Sonra oraya gelmemi işaret etti ve ben de ayağa kalkmaya çalıştım ellerimle yerden destek alıp kalktım. Ama bacaklarım hissizleşmişti. Yavaş adımlarla Mustafa nın yanına ilerledim beni kolumdan yakalayıp kendine çekti. Oğuzun sandalyesinin arkasında acil yardım çantası vardı "ne yapacaksan yap 10 dakika sonra burdan çıkmış olacağız "demişti
Hemen çantadan pansuman ve tendirdiyotu çıkardım ve pamuğa döktükten sonra bileğine iyice bastırarak kanını temizledim ve bandajla fazla sıkmadan kolunu sardım. O arada dışarıdan bir araba sesi gelmişti. Arabanın sesini duyunca anlamıştım Mustafa bir arkadaşını çağırmıştı.

Ona döndüğümde o zaten bana bakıyordu "işini hallettiysen çıkalım" diyerek başıyla çıkışı gösteriyordu. O an oğuz'a dikkatlice baktım kalkıp beni teselli etmesi gerekiyordu. Ama o şuan belki de ben bunları yapmasaydım ölecekti..... Ölecekti. Düşünmek bile beni daha kötü yaparken Mustafa bağırarak "Beyza oyalanma hadi" diye bağırdı. Onun bağırışıyla çantadan aldığım malzemeleri geri yerlerine yerleştirdim ve ayağa kalktım yaralarını sanmıştım gidebilirdim.
"Mustafa o burda kalamaz. Onu da alalım "dediğim an kolumdan çekiştirmeye başladı. Kapıya çok yakındık dışarıya baktığımda dışarda kırmızı camları simsiyah olan bir arabayla karşılaştım arabayı görünce korkmamış değildim simsiyah camları içimi ürpertmişti her ne kadar kavgayı çok seven bir kız olsamda buraya gelince düzelecektim. Yeni bir hayatım olacaktı.

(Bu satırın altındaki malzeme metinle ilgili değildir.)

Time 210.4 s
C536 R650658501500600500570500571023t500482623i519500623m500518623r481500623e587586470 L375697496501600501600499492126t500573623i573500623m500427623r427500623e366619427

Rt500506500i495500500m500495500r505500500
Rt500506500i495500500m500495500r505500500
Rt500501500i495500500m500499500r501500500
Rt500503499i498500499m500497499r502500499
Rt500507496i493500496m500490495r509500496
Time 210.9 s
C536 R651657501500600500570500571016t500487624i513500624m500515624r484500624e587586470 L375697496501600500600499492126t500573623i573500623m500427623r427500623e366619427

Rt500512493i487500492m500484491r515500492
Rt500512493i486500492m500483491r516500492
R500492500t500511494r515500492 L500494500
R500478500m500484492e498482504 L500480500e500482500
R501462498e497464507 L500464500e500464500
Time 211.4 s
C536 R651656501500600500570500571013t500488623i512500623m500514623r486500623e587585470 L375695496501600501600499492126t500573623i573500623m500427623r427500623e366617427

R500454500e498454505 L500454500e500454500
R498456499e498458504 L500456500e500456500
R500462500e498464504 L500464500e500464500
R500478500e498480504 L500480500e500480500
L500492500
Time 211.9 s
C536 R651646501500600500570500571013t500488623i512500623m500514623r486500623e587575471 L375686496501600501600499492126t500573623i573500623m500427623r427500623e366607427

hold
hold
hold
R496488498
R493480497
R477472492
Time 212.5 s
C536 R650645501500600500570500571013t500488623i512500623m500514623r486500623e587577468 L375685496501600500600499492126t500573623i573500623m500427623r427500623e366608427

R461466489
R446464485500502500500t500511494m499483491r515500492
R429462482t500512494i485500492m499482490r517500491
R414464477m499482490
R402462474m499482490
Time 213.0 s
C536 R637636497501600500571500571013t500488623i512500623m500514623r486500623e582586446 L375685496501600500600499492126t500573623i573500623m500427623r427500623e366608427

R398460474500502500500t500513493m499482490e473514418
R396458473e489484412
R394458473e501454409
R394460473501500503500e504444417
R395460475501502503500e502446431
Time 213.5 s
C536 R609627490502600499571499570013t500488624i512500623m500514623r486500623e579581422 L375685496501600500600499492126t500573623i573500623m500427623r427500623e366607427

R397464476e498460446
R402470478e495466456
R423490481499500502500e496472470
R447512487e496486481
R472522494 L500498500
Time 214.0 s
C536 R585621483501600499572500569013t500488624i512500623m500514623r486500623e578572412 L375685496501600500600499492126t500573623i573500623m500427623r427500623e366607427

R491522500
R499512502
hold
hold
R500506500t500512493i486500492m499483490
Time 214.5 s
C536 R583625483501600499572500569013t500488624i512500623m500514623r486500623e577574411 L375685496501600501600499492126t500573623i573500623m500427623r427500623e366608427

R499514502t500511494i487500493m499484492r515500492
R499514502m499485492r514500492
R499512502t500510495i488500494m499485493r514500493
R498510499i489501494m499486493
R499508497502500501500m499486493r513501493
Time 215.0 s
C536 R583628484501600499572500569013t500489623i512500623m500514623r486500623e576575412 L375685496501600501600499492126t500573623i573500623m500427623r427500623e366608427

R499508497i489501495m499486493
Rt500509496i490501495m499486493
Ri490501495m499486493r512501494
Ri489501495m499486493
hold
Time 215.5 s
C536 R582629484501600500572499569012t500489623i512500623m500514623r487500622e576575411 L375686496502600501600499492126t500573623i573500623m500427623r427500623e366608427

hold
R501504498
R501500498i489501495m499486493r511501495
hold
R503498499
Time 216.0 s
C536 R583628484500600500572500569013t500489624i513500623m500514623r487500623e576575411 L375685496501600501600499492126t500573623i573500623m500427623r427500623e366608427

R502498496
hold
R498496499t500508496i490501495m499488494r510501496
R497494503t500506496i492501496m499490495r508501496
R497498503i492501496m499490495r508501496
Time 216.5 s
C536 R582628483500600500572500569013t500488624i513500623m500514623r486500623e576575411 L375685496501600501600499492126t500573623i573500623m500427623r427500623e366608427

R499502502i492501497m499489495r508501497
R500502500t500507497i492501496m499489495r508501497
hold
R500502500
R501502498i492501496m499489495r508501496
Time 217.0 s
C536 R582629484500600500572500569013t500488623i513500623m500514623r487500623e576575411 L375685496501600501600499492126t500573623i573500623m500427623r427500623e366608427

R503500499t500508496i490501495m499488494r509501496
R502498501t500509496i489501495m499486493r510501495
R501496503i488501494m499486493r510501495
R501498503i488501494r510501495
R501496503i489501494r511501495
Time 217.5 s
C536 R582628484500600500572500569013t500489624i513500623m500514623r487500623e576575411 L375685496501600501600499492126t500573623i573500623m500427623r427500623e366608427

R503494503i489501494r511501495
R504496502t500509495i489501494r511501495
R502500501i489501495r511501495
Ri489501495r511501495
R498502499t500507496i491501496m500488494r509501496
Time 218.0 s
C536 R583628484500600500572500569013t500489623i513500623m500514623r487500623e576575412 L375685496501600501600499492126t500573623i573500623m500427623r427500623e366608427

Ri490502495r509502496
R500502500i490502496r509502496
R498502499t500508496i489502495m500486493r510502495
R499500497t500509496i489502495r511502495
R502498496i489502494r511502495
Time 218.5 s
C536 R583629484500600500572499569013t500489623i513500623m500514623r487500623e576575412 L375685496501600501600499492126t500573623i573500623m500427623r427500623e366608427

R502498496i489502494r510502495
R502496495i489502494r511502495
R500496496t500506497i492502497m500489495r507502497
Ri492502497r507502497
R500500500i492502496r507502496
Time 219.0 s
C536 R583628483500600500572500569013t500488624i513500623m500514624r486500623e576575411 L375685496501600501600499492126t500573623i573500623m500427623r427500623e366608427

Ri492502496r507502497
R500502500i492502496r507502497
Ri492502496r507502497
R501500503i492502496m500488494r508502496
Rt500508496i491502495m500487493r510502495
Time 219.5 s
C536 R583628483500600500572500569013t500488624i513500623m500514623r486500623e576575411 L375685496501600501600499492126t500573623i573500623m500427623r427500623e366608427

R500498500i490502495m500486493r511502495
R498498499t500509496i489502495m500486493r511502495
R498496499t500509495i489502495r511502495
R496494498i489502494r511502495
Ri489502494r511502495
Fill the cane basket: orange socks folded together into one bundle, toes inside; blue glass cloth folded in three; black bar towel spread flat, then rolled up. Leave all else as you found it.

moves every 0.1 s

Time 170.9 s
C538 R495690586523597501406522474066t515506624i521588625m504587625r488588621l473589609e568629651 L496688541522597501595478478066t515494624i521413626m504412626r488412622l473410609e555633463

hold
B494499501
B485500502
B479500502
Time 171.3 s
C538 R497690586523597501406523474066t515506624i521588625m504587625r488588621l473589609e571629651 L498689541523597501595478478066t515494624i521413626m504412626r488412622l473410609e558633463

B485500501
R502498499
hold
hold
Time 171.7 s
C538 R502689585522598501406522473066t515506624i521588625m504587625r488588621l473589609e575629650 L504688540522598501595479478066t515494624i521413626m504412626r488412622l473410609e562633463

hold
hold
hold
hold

Mustafa ya dönüp"nereye gidiyoruz "dedim bana cevap vermedi ve kolumdan çekiştirmeye başladı tekrar o beni götürürken ben bağırıyordum.
" oğuzzzz! "o an sanki bayılacaktım çünkü arabaya beni sokmaya çalışıyordu biraz onu hırpalasamda o çok güçlüydü ve hemen beni arabaya soktu. Tam o sırada deponun kapısına baktım. Oğuz oradaydı karşımda koluna sardığım sargı bezi kan olmuştu o an arabada bir çığlık atıp mustafa nın üzerine atladım saçını yoluyordum ellerimi tam yüzüne geçirecekken "kara dişi kuş biraz sakin böyle devam edersen bayıltıcı kullanmak zorunda kalacağım diyerek" bileklerimi tuttu. Sonra burnuma yapıştırılan bir bez ve aldığım koku işte sonrası karanlık. Kıpırdanmaya başladığımda bir yatağın üzerindeydim.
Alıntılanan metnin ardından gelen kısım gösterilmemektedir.